Embedding models convert text to dense vectors for semantic search, RAG retrieval, classification, and clustering. The choice of embedding model affects retrieval quality, cost, storage size, and indexing speed — and it's one of the least-discussed decisions in RAG pipeline architecture despite having significant downstream impact.
The MTEB (Massive Text Embedding Benchmark) is the standard evaluation suite for embedding models, covering 56 tasks across 8 categories. As of mid-2026, the top performers on the English MTEB leaderboard are proprietary models: Voyage AI's voyage-3-large (67.8 average score), OpenAI's text-embedding-3-large (64.6), and Cohere's embed-v4.0 (64.3). For open-source models, GTE-Qwen2-7B-instruct (67.4) and mxbai-embed-large-v1 (64.7) are competitive with the proprietary options at zero API cost.
OpenAI text-embedding-3-large produces 3072-dimensional vectors at $0.13/million tokens. text-embedding-3-small produces 1536-dimensional vectors at $0.02/million tokens with roughly 80% of the quality. For most RAG applications, the small model is sufficient — the quality gap narrows significantly once you've addressed chunking strategy and retrieval logic.
Voyage AI's voyage-3 and voyage-code-3 are purpose-built for code and technical content retrieval. voyage-code-3 outperforms general embedding models on code search by a significant margin — relevant for tools like GitIntel that work with source code. Cost is $0.06/million tokens.

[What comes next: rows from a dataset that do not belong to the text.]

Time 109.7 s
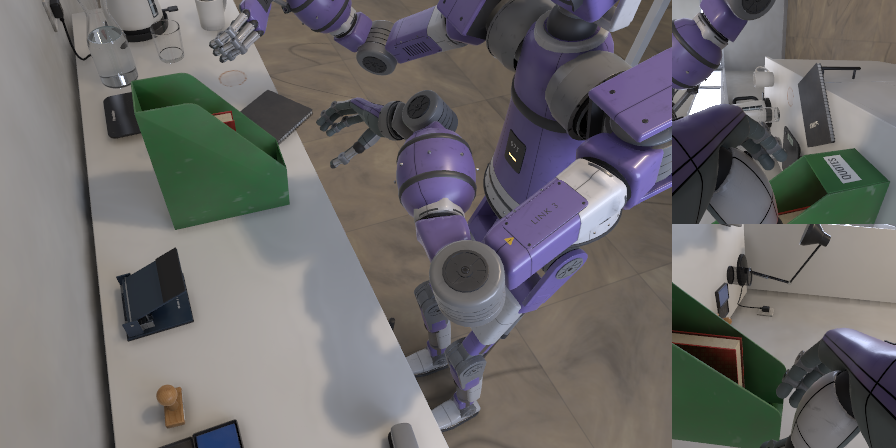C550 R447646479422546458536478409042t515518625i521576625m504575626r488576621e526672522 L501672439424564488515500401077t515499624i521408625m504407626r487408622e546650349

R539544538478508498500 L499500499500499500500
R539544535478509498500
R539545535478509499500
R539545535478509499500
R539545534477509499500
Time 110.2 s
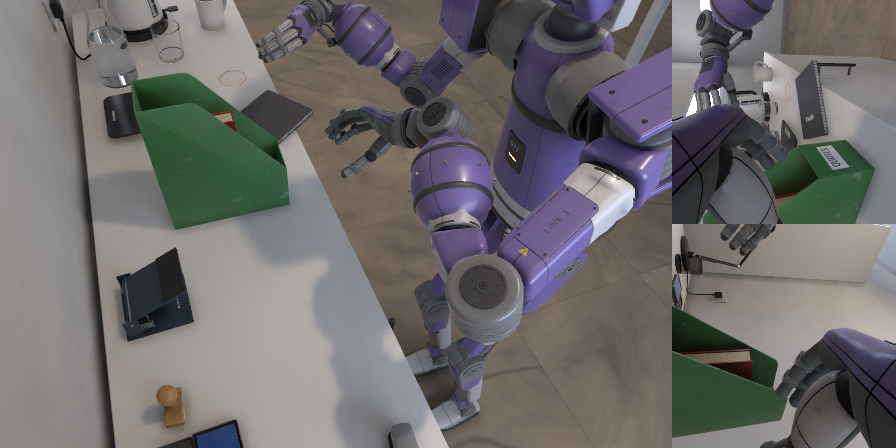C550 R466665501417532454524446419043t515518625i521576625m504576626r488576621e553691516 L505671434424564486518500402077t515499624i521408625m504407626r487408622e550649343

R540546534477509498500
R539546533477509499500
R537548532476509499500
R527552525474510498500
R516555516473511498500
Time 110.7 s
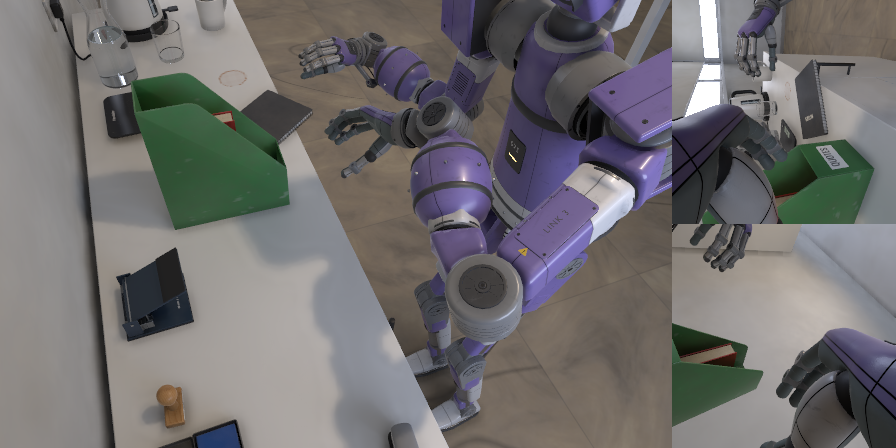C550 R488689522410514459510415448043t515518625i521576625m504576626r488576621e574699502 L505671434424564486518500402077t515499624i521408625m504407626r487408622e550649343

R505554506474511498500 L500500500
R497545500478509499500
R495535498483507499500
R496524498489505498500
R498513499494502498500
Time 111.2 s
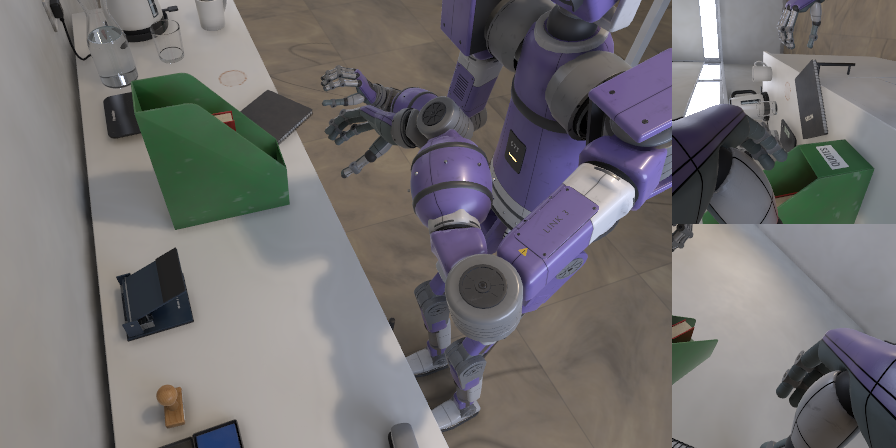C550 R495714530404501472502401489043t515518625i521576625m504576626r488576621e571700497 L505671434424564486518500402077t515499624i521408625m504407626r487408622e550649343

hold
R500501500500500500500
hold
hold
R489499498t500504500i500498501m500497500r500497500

For open-source deployment: mxbai-embed-large-v1 (335M parameters, 1024 dimensions) runs on a CPU-only server and delivers performance comparable to text-embedding-3-small. Download once via HuggingFace, run locally indefinitely with zero API cost. Suitable for privacy-sensitive workloads or high-volume applications where API costs become prohibitive.
Vector dimension matters for storage. 1536-dimensional float32 vectors: 6KB per embedding. At 1 million documents, that's 6GB of vector storage. 256-dimensional matryoshka embeddings (supported by text-embedding-3-* models) can reduce this 6x with modest quality loss — useful when storage cost is a constraint.
Practical recommendation: start with text-embedding-3-small for prototyping (cheap, fast, widely supported). Move to voyage-3 or a local model if retrieval quality is insufficient. Use voyage-code-3 or mxbai-embed-large for code retrieval tasks.